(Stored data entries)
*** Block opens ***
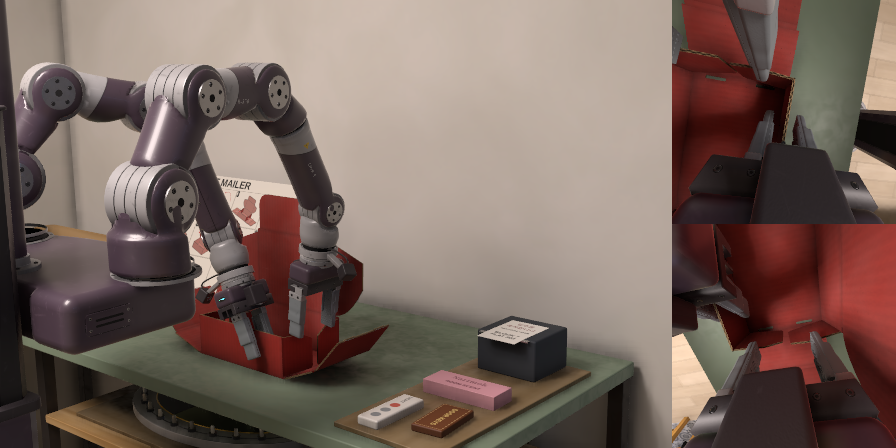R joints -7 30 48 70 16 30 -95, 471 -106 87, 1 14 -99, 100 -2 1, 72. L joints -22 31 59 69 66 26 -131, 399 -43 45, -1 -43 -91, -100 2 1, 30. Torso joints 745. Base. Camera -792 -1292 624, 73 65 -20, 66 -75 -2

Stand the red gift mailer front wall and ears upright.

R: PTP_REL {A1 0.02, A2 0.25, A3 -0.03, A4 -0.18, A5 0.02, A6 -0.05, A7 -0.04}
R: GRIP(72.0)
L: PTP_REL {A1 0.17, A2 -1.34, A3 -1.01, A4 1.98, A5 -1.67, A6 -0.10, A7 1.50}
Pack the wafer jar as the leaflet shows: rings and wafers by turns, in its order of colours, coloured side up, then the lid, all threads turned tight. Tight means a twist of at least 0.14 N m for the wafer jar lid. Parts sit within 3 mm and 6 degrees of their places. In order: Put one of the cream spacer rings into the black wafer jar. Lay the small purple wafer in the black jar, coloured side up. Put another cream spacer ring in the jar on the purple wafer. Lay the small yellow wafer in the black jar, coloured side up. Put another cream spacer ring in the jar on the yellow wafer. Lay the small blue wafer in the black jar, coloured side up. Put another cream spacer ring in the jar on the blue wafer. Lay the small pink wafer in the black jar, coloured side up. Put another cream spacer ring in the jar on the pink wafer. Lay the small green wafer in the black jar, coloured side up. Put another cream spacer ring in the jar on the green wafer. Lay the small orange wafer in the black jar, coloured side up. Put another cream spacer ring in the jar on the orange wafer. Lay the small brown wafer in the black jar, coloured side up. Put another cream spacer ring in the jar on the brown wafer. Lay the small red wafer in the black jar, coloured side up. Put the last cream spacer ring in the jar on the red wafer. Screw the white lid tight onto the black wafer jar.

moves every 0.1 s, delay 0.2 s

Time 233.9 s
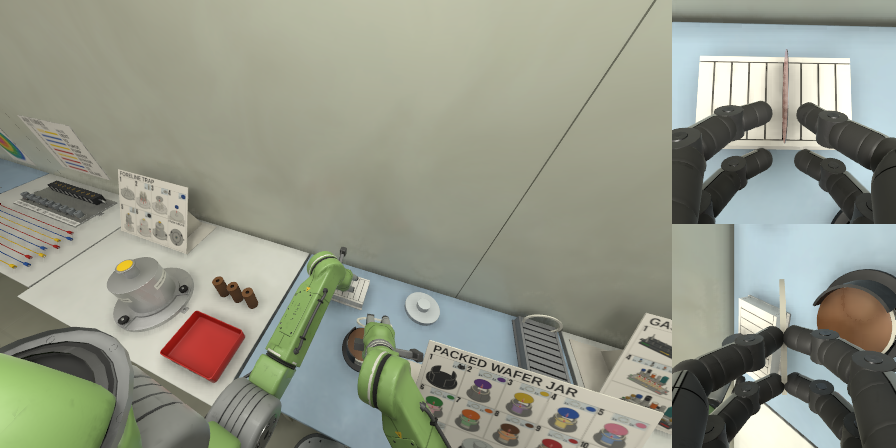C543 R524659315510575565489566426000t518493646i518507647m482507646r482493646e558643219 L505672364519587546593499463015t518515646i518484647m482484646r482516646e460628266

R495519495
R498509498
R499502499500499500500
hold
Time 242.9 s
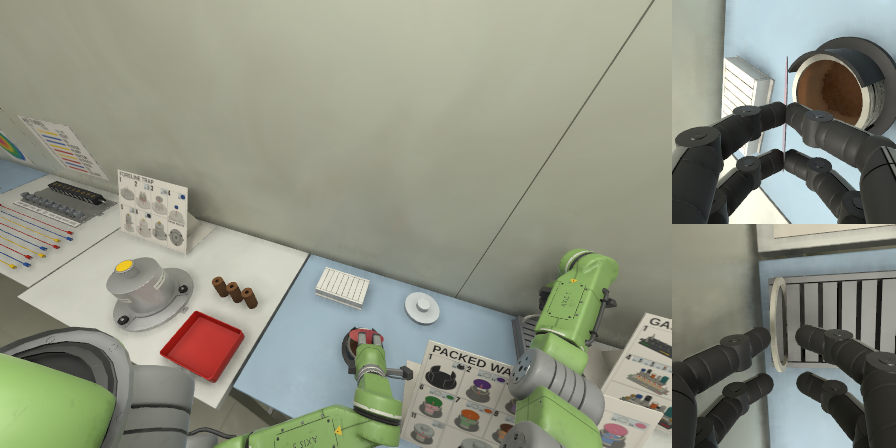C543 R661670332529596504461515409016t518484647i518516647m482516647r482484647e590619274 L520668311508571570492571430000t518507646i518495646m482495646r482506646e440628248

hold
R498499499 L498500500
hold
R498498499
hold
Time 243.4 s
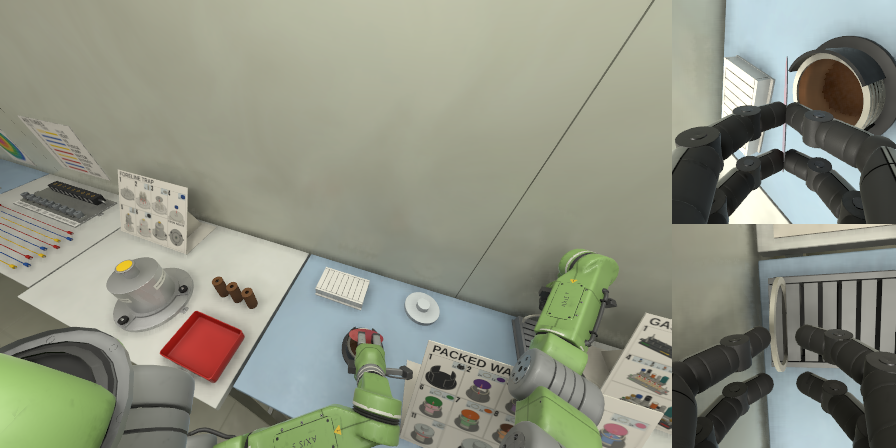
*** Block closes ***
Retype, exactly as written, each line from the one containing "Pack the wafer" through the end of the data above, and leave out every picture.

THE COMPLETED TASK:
Pack the wafer jar as the leaflet shows: rings and wafers by turns, in its order of colours, coloured side up, then the lid, all threads turned tight. Tight means a twist of at least 0.14 N m for the wafer jar lid. Parts sit within 3 mm and 6 degrees of their places. In order: Put one of the cream spacer rings into the black wafer jar. Lay the small purple wafer in the black jar, coloured side up. Put another cream spacer ring in the jar on the purple wafer. Lay the small yellow wafer in the black jar, coloured side up. Put another cream spacer ring in the jar on the yellow wafer. Lay the small blue wafer in the black jar, coloured side up. Put another cream spacer ring in the jar on the blue wafer. Lay the small pink wafer in the black jar, coloured side up. Put another cream spacer ring in the jar on the pink wafer. Lay the small green wafer in the black jar, coloured side up. Put another cream spacer ring in the jar on the green wafer. Lay the small orange wafer in the black jar, coloured side up. Put another cream spacer ring in the jar on the orange wafer. Lay the small brown wafer in the black jar, coloured side up. Put another cream spacer ring in the jar on the brown wafer. Lay the small red wafer in the black jar, coloured side up. Put the last cream spacer ring in the jar on the red wafer. Screw the white lid tight onto the black wafer jar.

moves every 0.1 s, delay 0.2 s

Time 233.9 s
C543 R524659315510575565489566426000t518493646i518507647m482507646r482493646e558643219 L505672364519587546593499463015t518515646i518484647m482484646r482516646e460628266

R495519495
R498509498
R499502499500499500500
hold
Time 242.9 s
C543 R661670332529596504461515409016t518484647i518516647m482516647r482484647e590619274 L520668311508571570492571430000t518507646i518495646m482495646r482506646e440628248

hold
R498499499 L498500500
hold
R498498499
hold
Time 243.4 s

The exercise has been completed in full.